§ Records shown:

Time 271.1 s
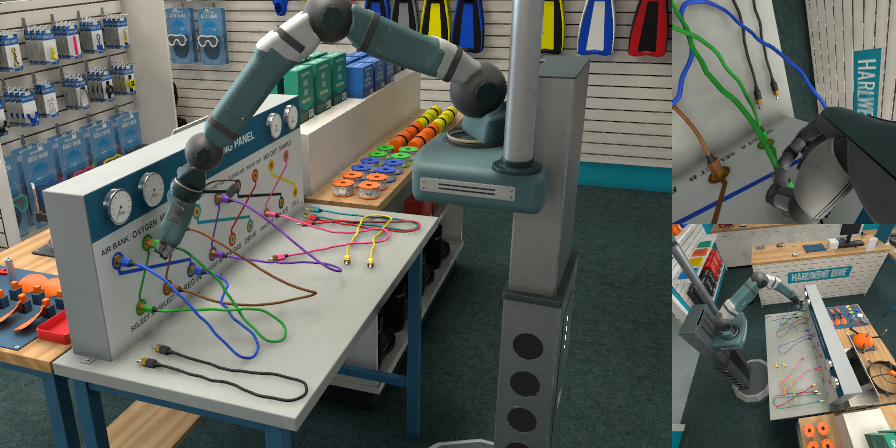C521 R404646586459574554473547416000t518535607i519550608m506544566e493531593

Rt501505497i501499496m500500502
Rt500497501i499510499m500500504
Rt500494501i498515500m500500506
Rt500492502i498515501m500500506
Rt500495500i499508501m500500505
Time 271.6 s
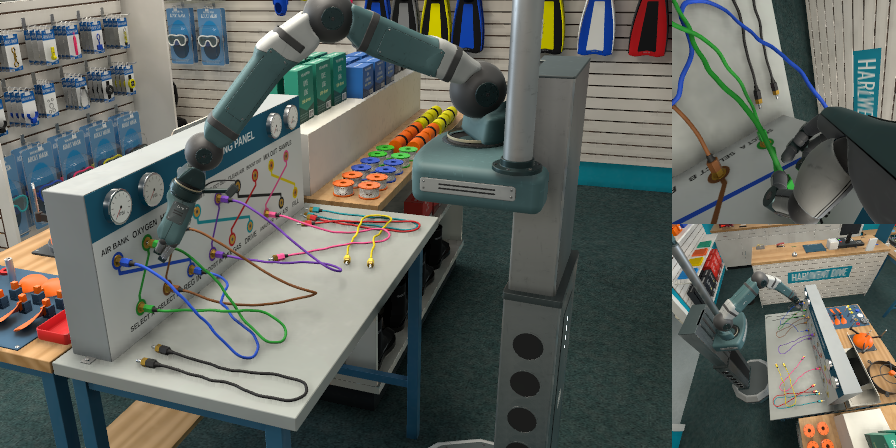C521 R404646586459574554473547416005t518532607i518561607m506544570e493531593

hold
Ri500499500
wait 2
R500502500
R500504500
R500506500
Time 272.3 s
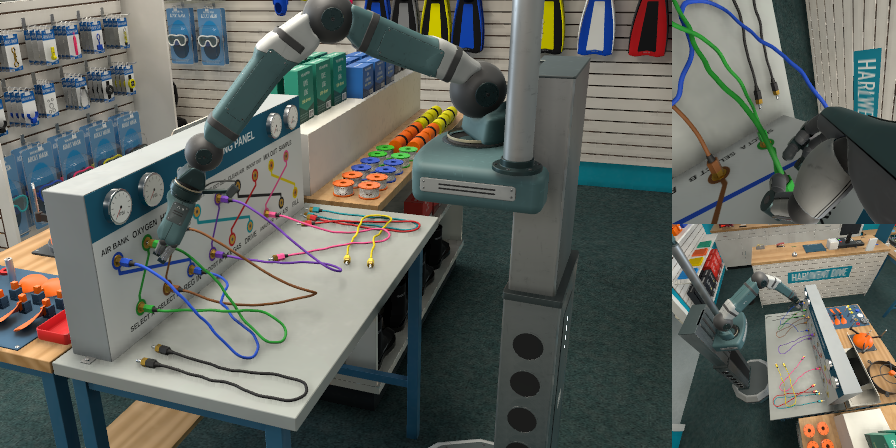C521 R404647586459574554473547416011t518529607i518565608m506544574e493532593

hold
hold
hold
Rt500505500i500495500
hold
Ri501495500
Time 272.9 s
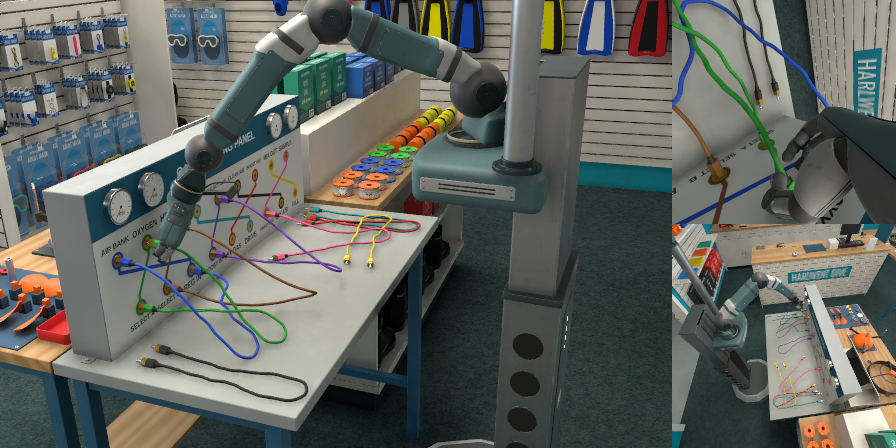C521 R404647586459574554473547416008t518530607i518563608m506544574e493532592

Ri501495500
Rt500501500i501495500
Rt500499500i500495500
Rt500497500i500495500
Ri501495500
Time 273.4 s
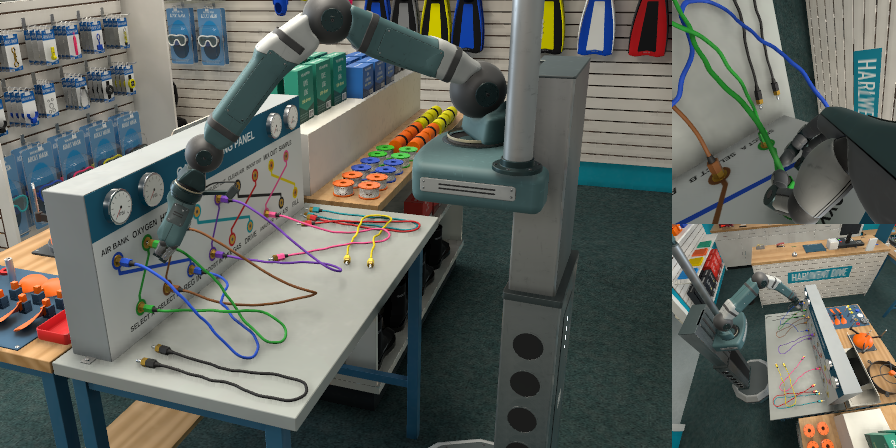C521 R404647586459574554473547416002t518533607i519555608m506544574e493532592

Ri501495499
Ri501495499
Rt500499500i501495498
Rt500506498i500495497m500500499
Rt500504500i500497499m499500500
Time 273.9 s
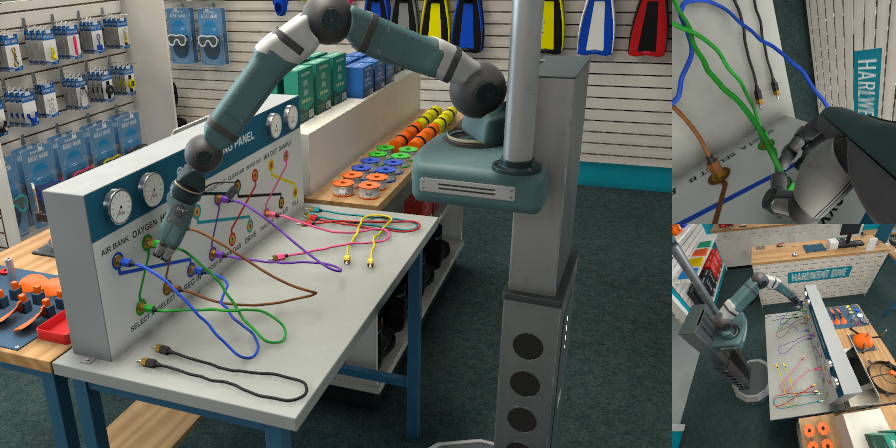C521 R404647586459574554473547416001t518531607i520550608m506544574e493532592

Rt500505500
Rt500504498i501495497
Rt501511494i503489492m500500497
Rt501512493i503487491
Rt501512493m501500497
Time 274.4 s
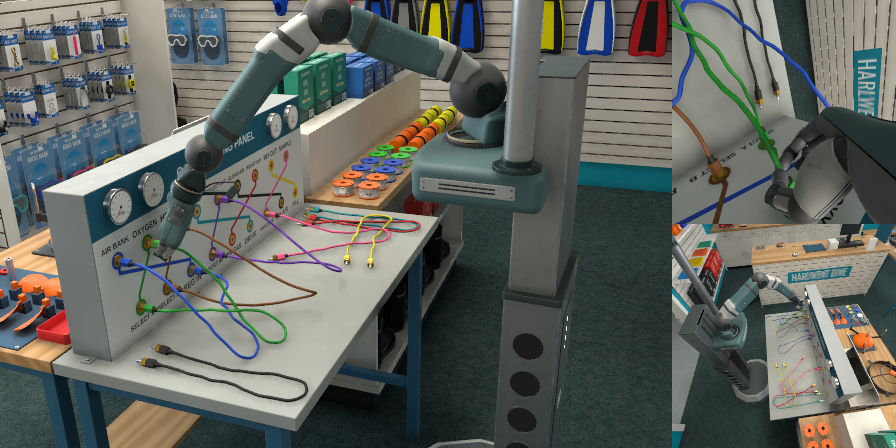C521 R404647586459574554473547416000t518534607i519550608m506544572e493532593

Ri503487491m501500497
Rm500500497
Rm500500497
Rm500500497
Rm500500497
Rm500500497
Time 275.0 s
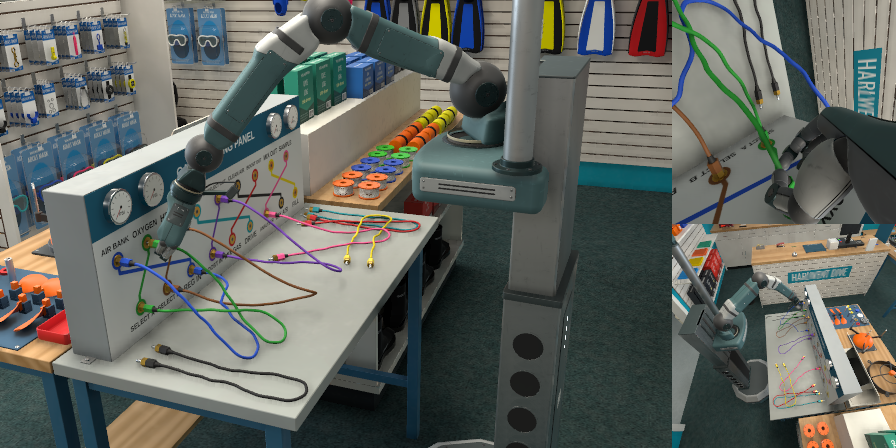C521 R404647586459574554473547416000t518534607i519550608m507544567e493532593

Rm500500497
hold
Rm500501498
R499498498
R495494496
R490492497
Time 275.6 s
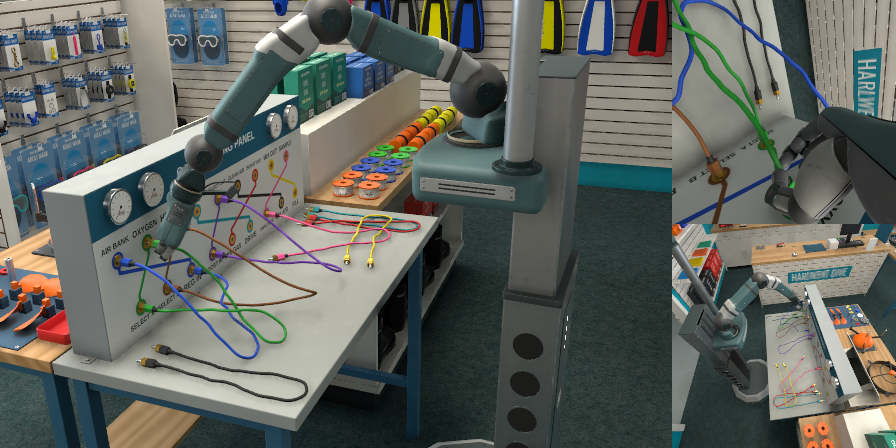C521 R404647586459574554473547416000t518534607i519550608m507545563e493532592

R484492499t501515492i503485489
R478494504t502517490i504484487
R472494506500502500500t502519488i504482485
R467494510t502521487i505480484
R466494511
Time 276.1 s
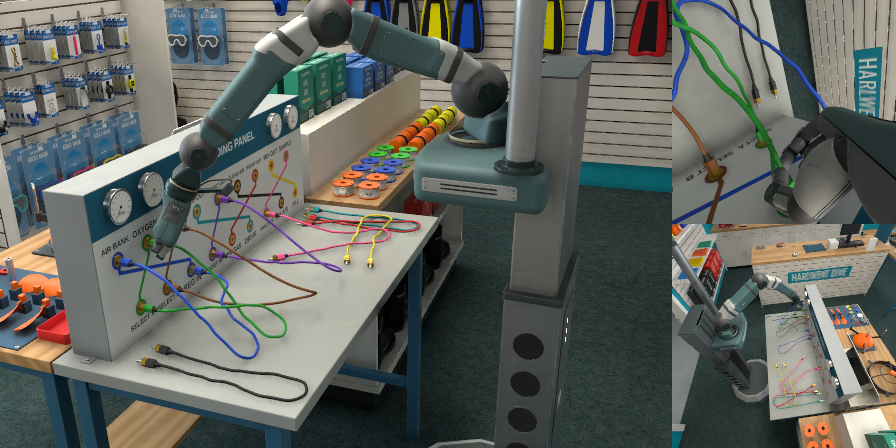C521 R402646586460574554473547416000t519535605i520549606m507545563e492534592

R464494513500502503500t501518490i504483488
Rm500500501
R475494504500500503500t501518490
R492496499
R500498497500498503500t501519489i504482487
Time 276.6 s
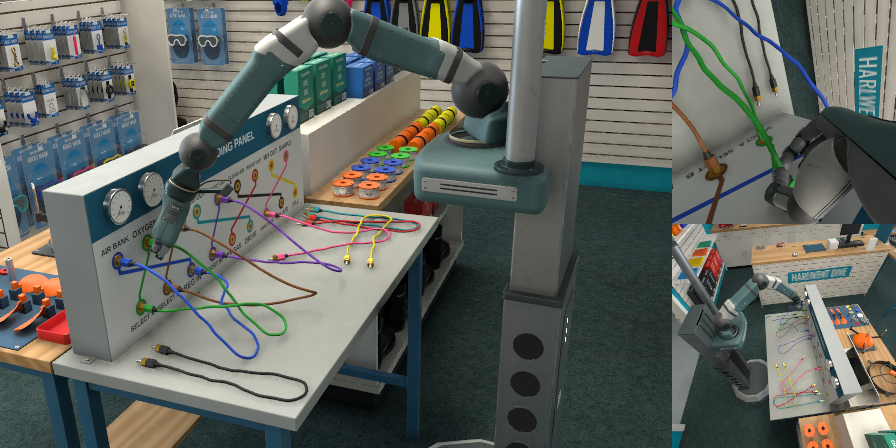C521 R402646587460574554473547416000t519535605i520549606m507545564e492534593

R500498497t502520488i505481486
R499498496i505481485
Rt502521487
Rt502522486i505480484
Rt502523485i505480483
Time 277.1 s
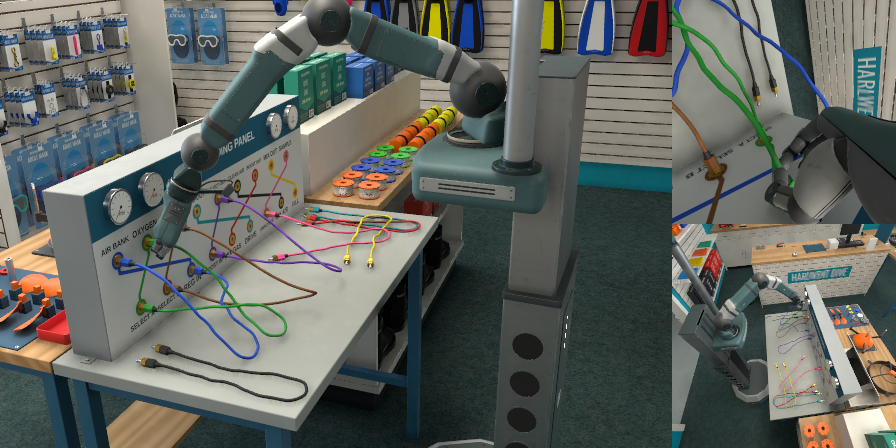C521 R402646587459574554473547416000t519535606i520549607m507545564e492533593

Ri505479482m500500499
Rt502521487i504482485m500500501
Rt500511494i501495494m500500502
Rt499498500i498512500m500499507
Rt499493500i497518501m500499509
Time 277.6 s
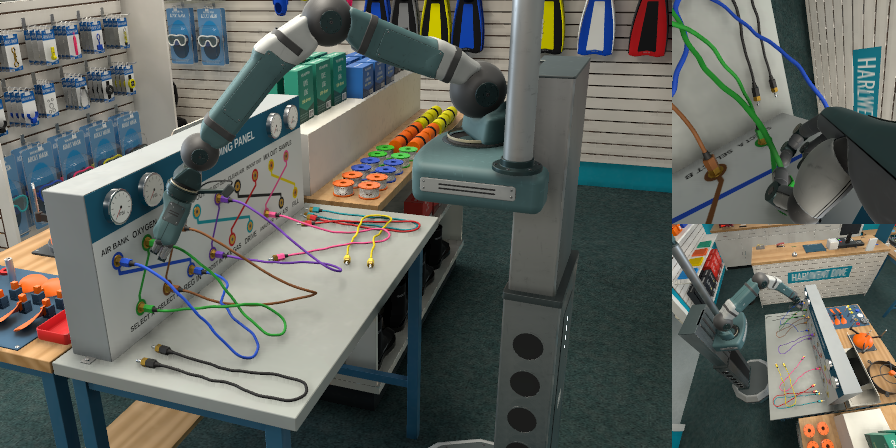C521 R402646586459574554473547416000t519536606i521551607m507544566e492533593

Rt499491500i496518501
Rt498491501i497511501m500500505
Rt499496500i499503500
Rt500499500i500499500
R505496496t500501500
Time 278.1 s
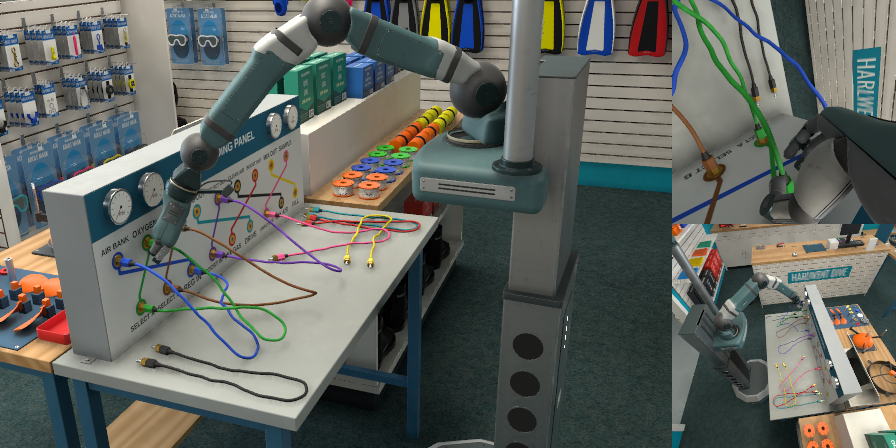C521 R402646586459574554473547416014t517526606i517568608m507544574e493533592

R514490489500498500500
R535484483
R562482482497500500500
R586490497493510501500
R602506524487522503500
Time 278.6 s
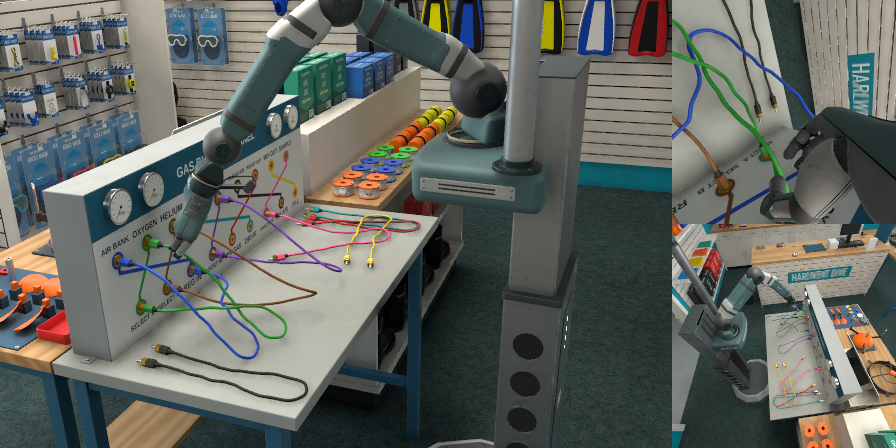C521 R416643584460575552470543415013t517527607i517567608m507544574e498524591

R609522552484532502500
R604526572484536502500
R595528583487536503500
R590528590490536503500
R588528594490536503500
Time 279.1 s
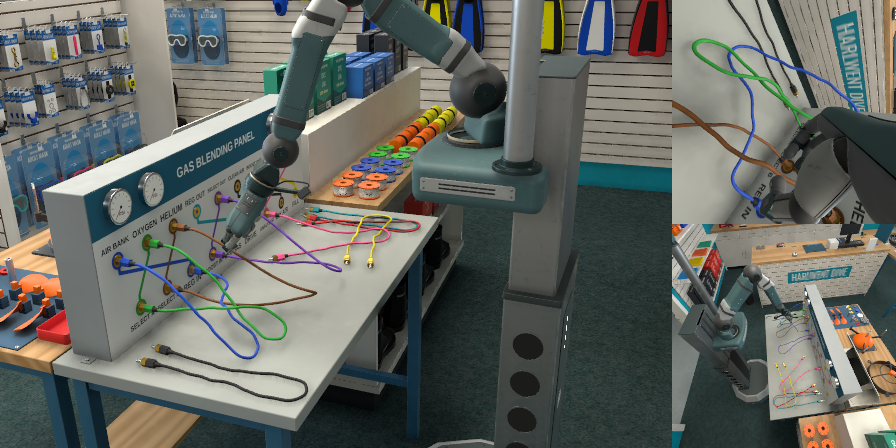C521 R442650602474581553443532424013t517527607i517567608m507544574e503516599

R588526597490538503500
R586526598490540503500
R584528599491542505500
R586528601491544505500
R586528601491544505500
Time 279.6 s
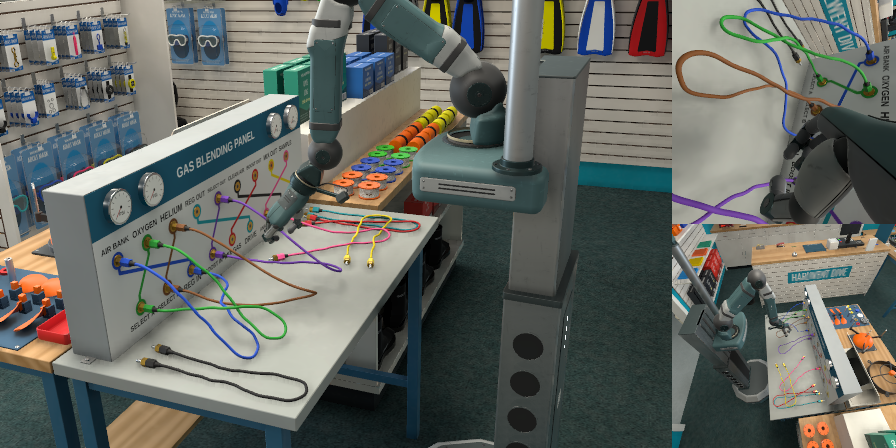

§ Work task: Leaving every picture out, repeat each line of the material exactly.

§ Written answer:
Time 271.1 s
C521 R404646586459574554473547416000t518535607i519550608m506544566e493531593

Rt501505497i501499496m500500502
Rt500497501i499510499m500500504
Rt500494501i498515500m500500506
Rt500492502i498515501m500500506
Rt500495500i499508501m500500505
Time 271.6 s
C521 R404646586459574554473547416005t518532607i518561607m506544570e493531593

hold
Ri500499500
wait 2
R500502500
R500504500
R500506500
Time 272.3 s
C521 R404647586459574554473547416011t518529607i518565608m506544574e493532593

hold
hold
hold
Rt500505500i500495500
hold
Ri501495500
Time 272.9 s
C521 R404647586459574554473547416008t518530607i518563608m506544574e493532592

Ri501495500
Rt500501500i501495500
Rt500499500i500495500
Rt500497500i500495500
Ri501495500
Time 273.4 s
C521 R404647586459574554473547416002t518533607i519555608m506544574e493532592

Ri501495499
Ri501495499
Rt500499500i501495498
Rt500506498i500495497m500500499
Rt500504500i500497499m499500500
Time 273.9 s
C521 R404647586459574554473547416001t518531607i520550608m506544574e493532592

Rt500505500
Rt500504498i501495497
Rt501511494i503489492m500500497
Rt501512493i503487491
Rt501512493m501500497
Time 274.4 s
C521 R404647586459574554473547416000t518534607i519550608m506544572e493532593

Ri503487491m501500497
Rm500500497
Rm500500497
Rm500500497
Rm500500497
Rm500500497
Time 275.0 s
C521 R404647586459574554473547416000t518534607i519550608m507544567e493532593

Rm500500497
hold
Rm500501498
R499498498
R495494496
R490492497
Time 275.6 s
C521 R404647586459574554473547416000t518534607i519550608m507545563e493532592

R484492499t501515492i503485489
R478494504t502517490i504484487
R472494506500502500500t502519488i504482485
R467494510t502521487i505480484
R466494511
Time 276.1 s
C521 R402646586460574554473547416000t519535605i520549606m507545563e492534592

R464494513500502503500t501518490i504483488
Rm500500501
R475494504500500503500t501518490
R492496499
R500498497500498503500t501519489i504482487
Time 276.6 s
C521 R402646587460574554473547416000t519535605i520549606m507545564e492534593

R500498497t502520488i505481486
R499498496i505481485
Rt502521487
Rt502522486i505480484
Rt502523485i505480483
Time 277.1 s
C521 R402646587459574554473547416000t519535606i520549607m507545564e492533593

Ri505479482m500500499
Rt502521487i504482485m500500501
Rt500511494i501495494m500500502
Rt499498500i498512500m500499507
Rt499493500i497518501m500499509
Time 277.6 s
C521 R402646586459574554473547416000t519536606i521551607m507544566e492533593

Rt499491500i496518501
Rt498491501i497511501m500500505
Rt499496500i499503500
Rt500499500i500499500
R505496496t500501500
Time 278.1 s
C521 R402646586459574554473547416014t517526606i517568608m507544574e493533592

R514490489500498500500
R535484483
R562482482497500500500
R586490497493510501500
R602506524487522503500
Time 278.6 s
C521 R416643584460575552470543415013t517527607i517567608m507544574e498524591

R609522552484532502500
R604526572484536502500
R595528583487536503500
R590528590490536503500
R588528594490536503500
Time 279.1 s
C521 R442650602474581553443532424013t517527607i517567608m507544574e503516599

R588526597490538503500
R586526598490540503500
R584528599491542505500
R586528601491544505500
R586528601491544505500
Time 279.6 s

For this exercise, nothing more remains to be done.